- How to bulk detach / attach databases in SQL Server - February 2, 2024
- How to enforce password policy in an Oracle database - 4 January 2024
- How do we change the name of the user / schema in an Oracle database - 1 December 2023
One of the possibilities we have in the Azure Cloud is to provide us with an entire Instance of SQL Server without having access to a Virtual Machine. This service you call Azure SQL Managed Instance.
What advantages does it have?
In contrast to the Azure SQL Databases that we know from the classics on-premise SQL Server instances are running. More specifically, we can use Agent, backup/restore using .bak files, db mail and others. While at the same time we continue to have advantages of Azure SQL Databases such as automatic patching, automatic backup and high availability.
But before you continue reading the article if you are not familiar with Azure you should read first this article which is dedicated to Azure infrastructure. It will be needed because it explains various concepts that we will encounter below such as Subscriptions and Resource Groups.
To begin with, we connect to Azure Portal . There we choose it Create a resource.
There we choose Databases and Azure SQL Managed Instance.
We define it Subscription that we have the charge (in my case I had one so it put it on itself).
The Resource Group it's basically a bucket of our infrastructure so we put one we already have or build a new one with it Create New simply filling in the Data Center it will belong to (I put ours in West Europe).
We put the name we want the instance to have.
We define the credentials we want the local admin to have.
Choosing Configure in the Compute + storage the following image will appear. There we can choose Business Critical if we want to have a service like Availability Group that provides build in a read only replica or leave it General Purpose which from behind is like Failover Cluster Instance with shared Azure Storage.
We have the ability to define the Cores and Storage we need in order to have the corresponding charge.
If we have already purchased a corresponding SQL Server license we can select it Azure Hybrid Benefit which will further reduce the cost.

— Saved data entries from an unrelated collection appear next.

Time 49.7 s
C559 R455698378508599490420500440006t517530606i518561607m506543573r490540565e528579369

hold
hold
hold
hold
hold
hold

Finally, we can choose if we want the backups to be stored in different regions, in different data centers that belong to the same zone or only in the specific data center.
In the next settings we should define the name of the virtual network we will use, if we want it to be open public endpoint with access from the Internet and the security TLS level it will have.

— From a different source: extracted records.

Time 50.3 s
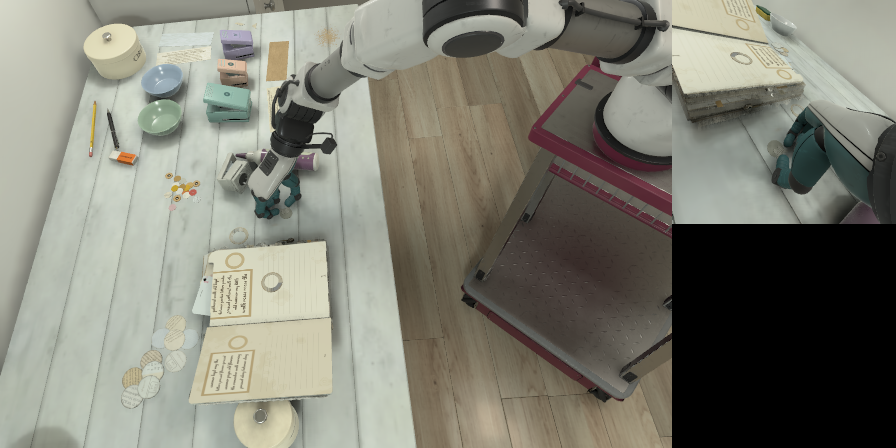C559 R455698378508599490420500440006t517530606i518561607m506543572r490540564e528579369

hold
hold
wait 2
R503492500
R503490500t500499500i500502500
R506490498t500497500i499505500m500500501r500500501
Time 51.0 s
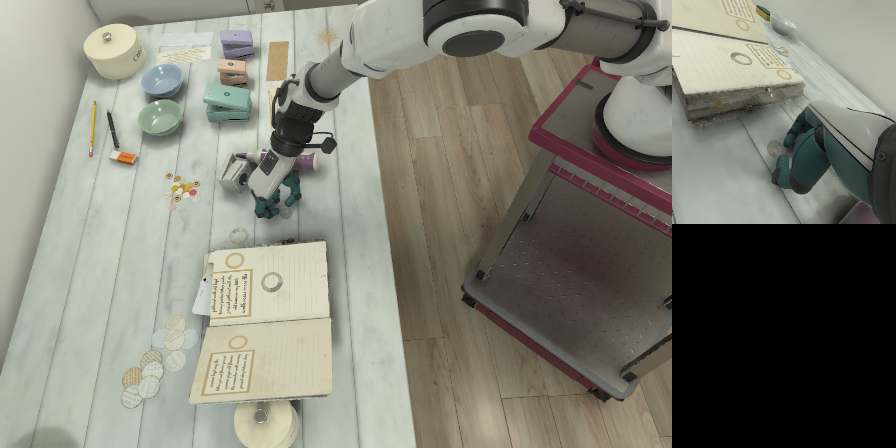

Since, for example, I will not have an application connected but I will want to connect from my terminal via the Internet, I chose it.
Then we define the Collation we want the instance to have. In our case Greek_CI_AS.

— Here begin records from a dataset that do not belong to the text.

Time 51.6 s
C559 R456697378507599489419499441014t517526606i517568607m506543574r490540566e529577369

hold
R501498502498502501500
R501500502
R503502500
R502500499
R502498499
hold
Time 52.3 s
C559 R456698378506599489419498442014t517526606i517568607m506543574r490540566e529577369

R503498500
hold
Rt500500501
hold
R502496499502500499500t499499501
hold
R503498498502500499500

We may add tags so we can search if it is something for Development or is it for a production system.
At the end, it shows us a Review with what we have chosen before pressing Create. It also gives us the option to download it as a template so that we can upload a corresponding base any time we want in the future (DevOps).
After ~ 4 hours we will see that its creation is complete.
We see that one has been created network security group. From there we can set rules on what connections are allowed and what are not.
To connect we can see the connections strings in the tab below.
Since we use public endpoint (for direct access from the Internet) defines a different port than 1433.
By setting the servername, port and credentials of the admin that he asked us to create at the beginning we can connect through SQL Server Management Studio.
But we can also connect with an account we have created in Azure Active Directory. To grant permissions (RBAC) in accounts we set it to Access Control (IAM). But let's define my account directly as Active Directory Admin, but we see in the image below:
So we can now try connecting to Authentication type Azure Active Directory – Universal with MFA support.
Finally, let's try to connect with sqlcmd directly using your Azure AD account:
sqlcmd -S dpgr-instance.public.a4ab802fe4ee.database.windows.net,3342 -Usmatzouranis@dataplatform.gr -G
Read Only Replica because of Business Critical Service Tier?
During the creation of the instance we had chosen Business Critical Service Tier so that it provides us with builtin one readonly replica as it works in an Availability Group.
In order to connect to it, we must define the parameter in the connection ApplicationIntent=ReadOnly.
E.g. in SQL Server Management Studio before choosing connect we choose Options, Additional Connection Parameters and fill in the text there ApplicationIntent=ReadOnly.
If we go to perform an insert in a table we will see that we receive this message.